Most bridges that I’ve seen have a narrow walkway on one side… maybe that should be mandatory. People might say that a walkway would encourage trespassing, but clearly the lack of a walkway doesn’t seem to discourage it.

We can’t seem to stop people from trespassing, so perhaps we should at least provide a means of escape. The crews might appreciate a walkway also in the event of an emergency on the bridge.

As in so many legal issues like this, ethnicity, race, marital status, sex, hair colour and style, choices of footwear, annual earnings, disability, choice of personal automobile, choices of alimentation, presence of tattoos, education attainment, and many other attributions, preferences or predilections are irrelevant.

When it comes to handcuffs, one size fits all.

-Crandell

Hand cuffs or straight jackets? We’ve a hard time in this country getting this correct.
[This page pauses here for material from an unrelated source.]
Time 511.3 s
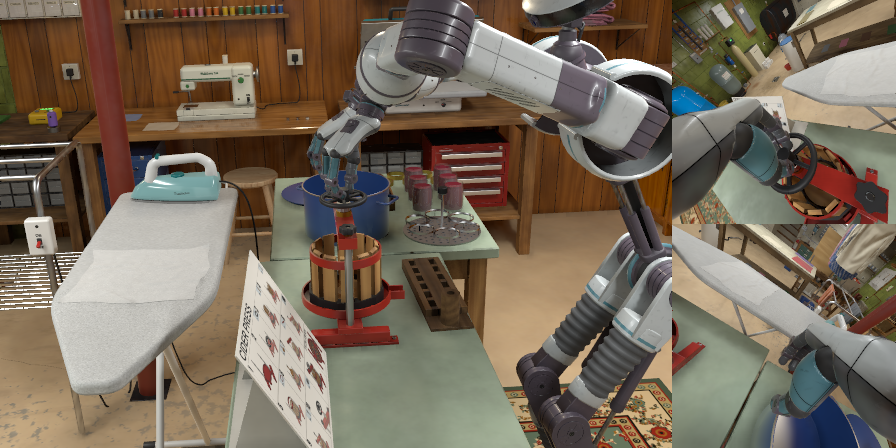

Thankfully the train didn’t take down the bridge when it derailed. However the fact that it did slightly derail will give the railroad more reason to sue these idiots till their broke and push for maximum jail time. That will send a clear message to people that trespassing is illegal and dangerous. I hope that Operation Lifesaver will use this incident to help educate the public on safety around railroads by using the media.

A piece of chain should be hung from the bottom of locomotives to discourage idiots from laying in between the rail and having a train go over them. I sure one idiot has probably already tried this.

How do you “slightly derail” a train? Isn’t that like being “slightly pregnant?”

Was there only an engineer onboard?

“In this case, not only did two trespassers narrowly escape a horrible death, but had the heavy
train derailed due to the emergency brake application – which isn’t uncommon – it could have taken down the bridge, possibly killing the engineer as well."

If not, they forgot someone…

http://www.inrd.com/documents/news_releases/2014-07-29_Shuffle_Creek.pdf

From all I read, the train did NOT derail (slightly or not). It was mentioned in a public comment that putting a train into emergency braking COULD derail a train, but nowhere have I seen any mention about this train derailing at all.

or slightly dead…

There was apparently no derailment, slight or otherwise.

It seems like Kyle’s chain could have hit them on the head, possibly fatally; or discouraged them from taking the one possible action that saved their lives. Maybe we ought to forget about the chain, OK?